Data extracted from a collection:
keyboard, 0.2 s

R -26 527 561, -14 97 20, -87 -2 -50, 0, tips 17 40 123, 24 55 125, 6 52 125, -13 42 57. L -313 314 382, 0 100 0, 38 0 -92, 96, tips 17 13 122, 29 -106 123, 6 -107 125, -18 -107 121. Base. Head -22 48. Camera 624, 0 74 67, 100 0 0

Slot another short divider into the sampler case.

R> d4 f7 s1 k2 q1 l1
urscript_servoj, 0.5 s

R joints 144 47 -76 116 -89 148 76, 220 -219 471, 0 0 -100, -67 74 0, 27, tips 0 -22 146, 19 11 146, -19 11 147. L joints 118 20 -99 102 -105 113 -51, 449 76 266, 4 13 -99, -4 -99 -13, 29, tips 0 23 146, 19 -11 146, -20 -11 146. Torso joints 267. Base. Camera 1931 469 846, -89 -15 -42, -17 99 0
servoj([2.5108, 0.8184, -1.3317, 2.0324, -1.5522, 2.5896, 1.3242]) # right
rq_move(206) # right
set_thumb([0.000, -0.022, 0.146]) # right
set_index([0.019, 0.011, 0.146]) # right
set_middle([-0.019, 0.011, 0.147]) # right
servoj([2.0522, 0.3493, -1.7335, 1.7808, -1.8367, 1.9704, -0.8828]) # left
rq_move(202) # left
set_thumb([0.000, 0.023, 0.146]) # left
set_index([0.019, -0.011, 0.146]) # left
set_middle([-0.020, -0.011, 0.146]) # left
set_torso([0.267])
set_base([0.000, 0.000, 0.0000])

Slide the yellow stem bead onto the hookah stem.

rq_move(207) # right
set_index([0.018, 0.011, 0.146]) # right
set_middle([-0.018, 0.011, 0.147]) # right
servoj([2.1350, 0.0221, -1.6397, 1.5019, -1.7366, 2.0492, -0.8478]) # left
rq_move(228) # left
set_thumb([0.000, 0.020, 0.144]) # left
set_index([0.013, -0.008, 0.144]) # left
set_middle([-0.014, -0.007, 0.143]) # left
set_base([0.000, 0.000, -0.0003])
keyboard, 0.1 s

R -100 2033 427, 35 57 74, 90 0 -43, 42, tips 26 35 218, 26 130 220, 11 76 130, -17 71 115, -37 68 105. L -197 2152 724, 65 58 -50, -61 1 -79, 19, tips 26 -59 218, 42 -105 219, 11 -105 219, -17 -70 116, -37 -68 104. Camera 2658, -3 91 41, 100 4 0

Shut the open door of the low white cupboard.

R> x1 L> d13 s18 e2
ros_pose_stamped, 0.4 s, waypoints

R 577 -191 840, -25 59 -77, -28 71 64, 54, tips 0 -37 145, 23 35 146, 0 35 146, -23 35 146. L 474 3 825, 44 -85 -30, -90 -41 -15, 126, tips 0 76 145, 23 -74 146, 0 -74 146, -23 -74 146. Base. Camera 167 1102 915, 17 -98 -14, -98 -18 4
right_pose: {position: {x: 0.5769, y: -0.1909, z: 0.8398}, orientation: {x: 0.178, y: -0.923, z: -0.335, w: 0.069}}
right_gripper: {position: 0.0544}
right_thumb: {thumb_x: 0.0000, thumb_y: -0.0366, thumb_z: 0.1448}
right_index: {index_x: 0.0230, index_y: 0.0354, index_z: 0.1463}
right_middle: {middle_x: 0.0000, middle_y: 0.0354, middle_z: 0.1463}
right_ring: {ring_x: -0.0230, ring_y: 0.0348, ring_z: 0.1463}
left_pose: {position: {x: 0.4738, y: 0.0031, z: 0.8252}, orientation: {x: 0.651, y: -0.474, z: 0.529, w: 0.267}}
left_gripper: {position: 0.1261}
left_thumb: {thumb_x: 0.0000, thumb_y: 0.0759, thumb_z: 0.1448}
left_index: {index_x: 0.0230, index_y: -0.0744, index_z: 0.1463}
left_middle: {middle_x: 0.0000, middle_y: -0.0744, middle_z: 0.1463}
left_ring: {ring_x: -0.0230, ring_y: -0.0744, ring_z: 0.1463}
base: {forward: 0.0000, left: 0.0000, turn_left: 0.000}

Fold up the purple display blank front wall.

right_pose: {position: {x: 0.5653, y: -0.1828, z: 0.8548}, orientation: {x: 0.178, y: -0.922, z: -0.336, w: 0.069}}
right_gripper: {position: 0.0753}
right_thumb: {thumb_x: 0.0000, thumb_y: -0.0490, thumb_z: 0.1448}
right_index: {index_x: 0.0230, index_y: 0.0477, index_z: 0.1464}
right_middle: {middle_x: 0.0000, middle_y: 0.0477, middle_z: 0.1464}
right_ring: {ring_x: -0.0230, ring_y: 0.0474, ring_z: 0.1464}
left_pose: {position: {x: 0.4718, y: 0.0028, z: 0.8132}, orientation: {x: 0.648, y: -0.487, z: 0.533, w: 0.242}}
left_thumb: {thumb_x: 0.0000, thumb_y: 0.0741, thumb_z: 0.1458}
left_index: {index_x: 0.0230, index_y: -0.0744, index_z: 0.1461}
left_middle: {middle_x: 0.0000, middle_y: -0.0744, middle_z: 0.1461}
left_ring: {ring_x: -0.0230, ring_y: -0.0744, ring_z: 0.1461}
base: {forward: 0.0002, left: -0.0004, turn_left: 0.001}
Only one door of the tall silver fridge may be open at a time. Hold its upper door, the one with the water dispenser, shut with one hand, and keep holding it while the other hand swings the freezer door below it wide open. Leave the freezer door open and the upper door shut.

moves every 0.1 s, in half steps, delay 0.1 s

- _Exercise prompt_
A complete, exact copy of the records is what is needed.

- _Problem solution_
keyboard, 0.2 s

R -26 527 561, -14 97 20, -87 -2 -50, 0, tips 17 40 123, 24 55 125, 6 52 125, -13 42 57. L -313 314 382, 0 100 0, 38 0 -92, 96, tips 17 13 122, 29 -106 123, 6 -107 125, -18 -107 121. Base. Head -22 48. Camera 624, 0 74 67, 100 0 0

Slot another short divider into the sampler case.

R> d4 f7 s1 k2 q1 l1
urscript_servoj, 0.5 s

R joints 144 47 -76 116 -89 148 76, 220 -219 471, 0 0 -100, -67 74 0, 27, tips 0 -22 146, 19 11 146, -19 11 147. L joints 118 20 -99 102 -105 113 -51, 449 76 266, 4 13 -99, -4 -99 -13, 29, tips 0 23 146, 19 -11 146, -20 -11 146. Torso joints 267. Base. Camera 1931 469 846, -89 -15 -42, -17 99 0
servoj([2.5108, 0.8184, -1.3317, 2.0324, -1.5522, 2.5896, 1.3242]) # right
rq_move(206) # right
set_thumb([0.000, -0.022, 0.146]) # right
set_index([0.019, 0.011, 0.146]) # right
set_middle([-0.019, 0.011, 0.147]) # right
servoj([2.0522, 0.3493, -1.7335, 1.7808, -1.8367, 1.9704, -0.8828]) # left
rq_move(202) # left
set_thumb([0.000, 0.023, 0.146]) # left
set_index([0.019, -0.011, 0.146]) # left
set_middle([-0.020, -0.011, 0.146]) # left
set_torso([0.267])
set_base([0.000, 0.000, 0.0000])

Slide the yellow stem bead onto the hookah stem.

rq_move(207) # right
set_index([0.018, 0.011, 0.146]) # right
set_middle([-0.018, 0.011, 0.147]) # right
servoj([2.1350, 0.0221, -1.6397, 1.5019, -1.7366, 2.0492, -0.8478]) # left
rq_move(228) # left
set_thumb([0.000, 0.020, 0.144]) # left
set_index([0.013, -0.008, 0.144]) # left
set_middle([-0.014, -0.007, 0.143]) # left
set_base([0.000, 0.000, -0.0003])
keyboard, 0.1 s

R -100 2033 427, 35 57 74, 90 0 -43, 42, tips 26 35 218, 26 130 220, 11 76 130, -17 71 115, -37 68 105. L -197 2152 724, 65 58 -50, -61 1 -79, 19, tips 26 -59 218, 42 -105 219, 11 -105 219, -17 -70 116, -37 -68 104. Camera 2658, -3 91 41, 100 4 0

Shut the open door of the low white cupboard.

R> x1 L> d13 s18 e2
ros_pose_stamped, 0.4 s, waypoints

R 577 -191 840, -25 59 -77, -28 71 64, 54, tips 0 -37 145, 23 35 146, 0 35 146, -23 35 146. L 474 3 825, 44 -85 -30, -90 -41 -15, 126, tips 0 76 145, 23 -74 146, 0 -74 146, -23 -74 146. Base. Camera 167 1102 915, 17 -98 -14, -98 -18 4
right_pose: {position: {x: 0.5769, y: -0.1909, z: 0.8398}, orientation: {x: 0.178, y: -0.923, z: -0.335, w: 0.069}}
right_gripper: {position: 0.0544}
right_thumb: {thumb_x: 0.0000, thumb_y: -0.0366, thumb_z: 0.1448}
right_index: {index_x: 0.0230, index_y: 0.0354, index_z: 0.1463}
right_middle: {middle_x: 0.0000, middle_y: 0.0354, middle_z: 0.1463}
right_ring: {ring_x: -0.0230, ring_y: 0.0348, ring_z: 0.1463}
left_pose: {position: {x: 0.4738, y: 0.0031, z: 0.8252}, orientation: {x: 0.651, y: -0.474, z: 0.529, w: 0.267}}
left_gripper: {position: 0.1261}
left_thumb: {thumb_x: 0.0000, thumb_y: 0.0759, thumb_z: 0.1448}
left_index: {index_x: 0.0230, index_y: -0.0744, index_z: 0.1463}
left_middle: {middle_x: 0.0000, middle_y: -0.0744, middle_z: 0.1463}
left_ring: {ring_x: -0.0230, ring_y: -0.0744, ring_z: 0.1463}
base: {forward: 0.0000, left: 0.0000, turn_left: 0.000}

Fold up the purple display blank front wall.

right_pose: {position: {x: 0.5653, y: -0.1828, z: 0.8548}, orientation: {x: 0.178, y: -0.922, z: -0.336, w: 0.069}}
right_gripper: {position: 0.0753}
right_thumb: {thumb_x: 0.0000, thumb_y: -0.0490, thumb_z: 0.1448}
right_index: {index_x: 0.0230, index_y: 0.0477, index_z: 0.1464}
right_middle: {middle_x: 0.0000, middle_y: 0.0477, middle_z: 0.1464}
right_ring: {ring_x: -0.0230, ring_y: 0.0474, ring_z: 0.1464}
left_pose: {position: {x: 0.4718, y: 0.0028, z: 0.8132}, orientation: {x: 0.648, y: -0.487, z: 0.533, w: 0.242}}
left_thumb: {thumb_x: 0.0000, thumb_y: 0.0741, thumb_z: 0.1458}
left_index: {index_x: 0.0230, index_y: -0.0744, index_z: 0.1461}
left_middle: {middle_x: 0.0000, middle_y: -0.0744, middle_z: 0.1461}
left_ring: {ring_x: -0.0230, ring_y: -0.0744, ring_z: 0.1461}
base: {forward: 0.0002, left: -0.0004, turn_left: 0.001}
Only one door of the tall silver fridge may be open at a time. Hold its upper door, the one with the water dispenser, shut with one hand, and keep holding it while the other hand swings the freezer door below it wide open. Leave the freezer door open and the upper door shut.

moves every 0.1 s, in half steps, delay 0.1 s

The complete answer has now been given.